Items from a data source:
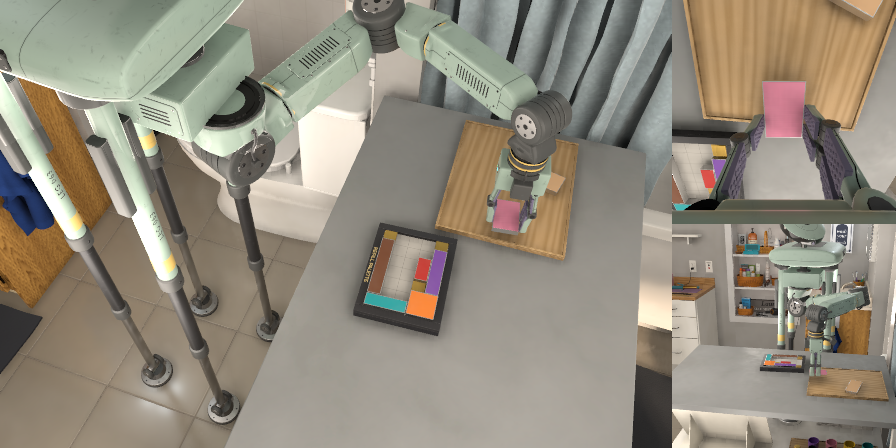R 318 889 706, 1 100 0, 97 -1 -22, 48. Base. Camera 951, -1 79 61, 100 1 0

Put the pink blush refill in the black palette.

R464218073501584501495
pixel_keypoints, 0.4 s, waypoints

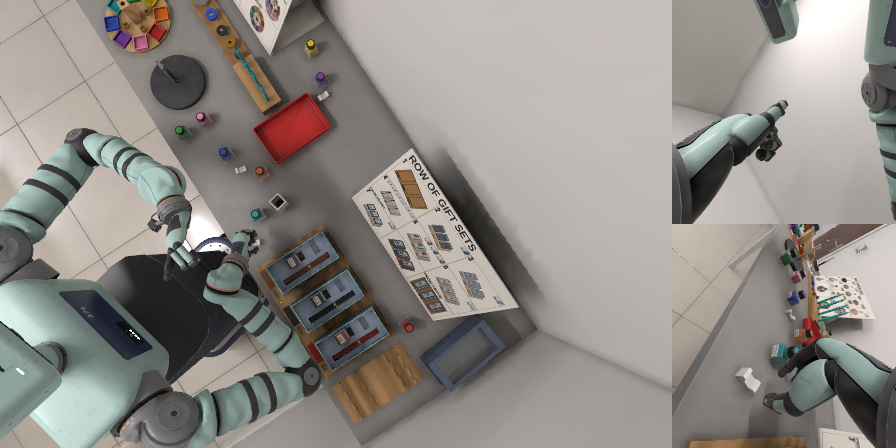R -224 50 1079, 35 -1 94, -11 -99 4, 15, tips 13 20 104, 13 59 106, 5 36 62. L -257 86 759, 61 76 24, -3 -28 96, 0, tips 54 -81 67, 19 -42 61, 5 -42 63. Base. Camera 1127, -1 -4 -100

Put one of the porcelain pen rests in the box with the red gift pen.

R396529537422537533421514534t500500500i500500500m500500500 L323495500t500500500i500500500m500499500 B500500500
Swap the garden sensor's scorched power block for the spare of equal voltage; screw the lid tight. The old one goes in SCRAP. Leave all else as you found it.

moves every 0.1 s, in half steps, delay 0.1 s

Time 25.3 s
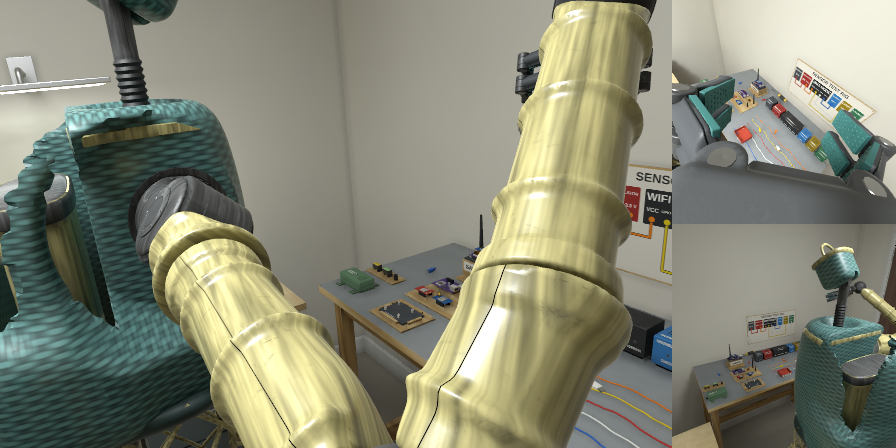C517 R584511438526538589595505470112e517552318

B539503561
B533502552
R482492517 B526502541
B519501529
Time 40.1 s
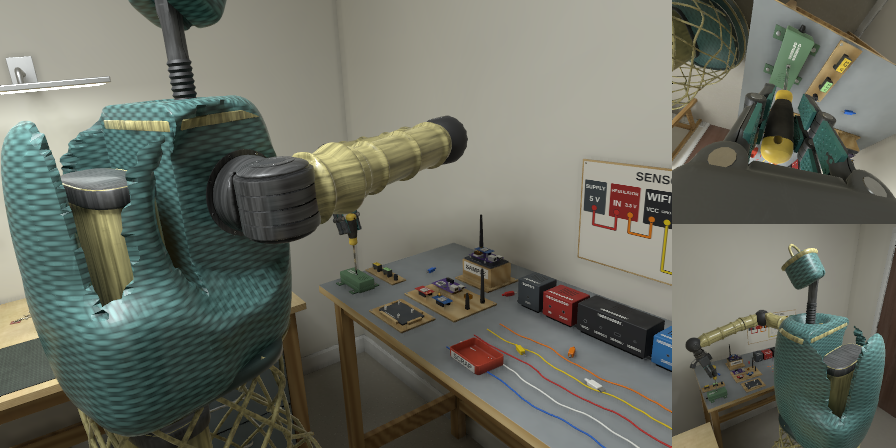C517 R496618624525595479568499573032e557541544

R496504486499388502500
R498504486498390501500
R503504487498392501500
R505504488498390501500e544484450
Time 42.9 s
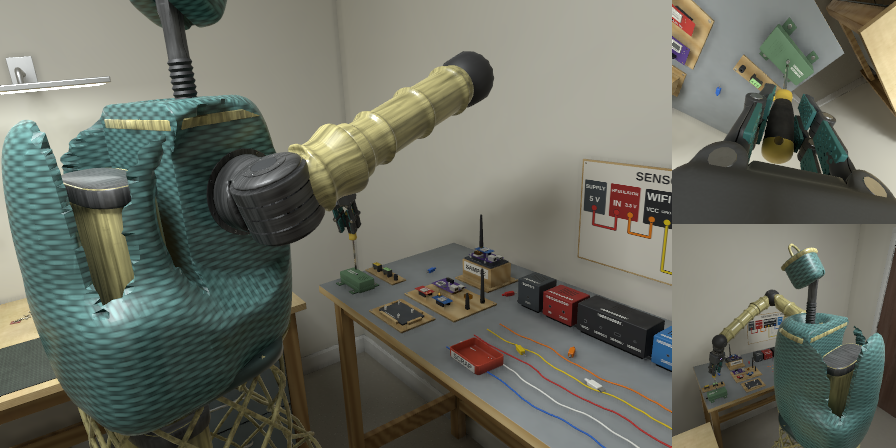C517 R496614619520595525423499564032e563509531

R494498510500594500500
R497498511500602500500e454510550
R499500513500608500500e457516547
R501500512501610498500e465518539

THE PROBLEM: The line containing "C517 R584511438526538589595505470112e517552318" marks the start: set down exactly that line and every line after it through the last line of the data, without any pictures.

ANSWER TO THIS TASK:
C517 R584511438526538589595505470112e517552318

B539503561
B533502552
R482492517 B526502541
B519501529
Time 40.1 s
C517 R496618624525595479568499573032e557541544

R496504486499388502500
R498504486498390501500
R503504487498392501500
R505504488498390501500e544484450
Time 42.9 s
C517 R496614619520595525423499564032e563509531

R494498510500594500500
R497498511500602500500e454510550
R499500513500608500500e457516547
R501500512501610498500e465518539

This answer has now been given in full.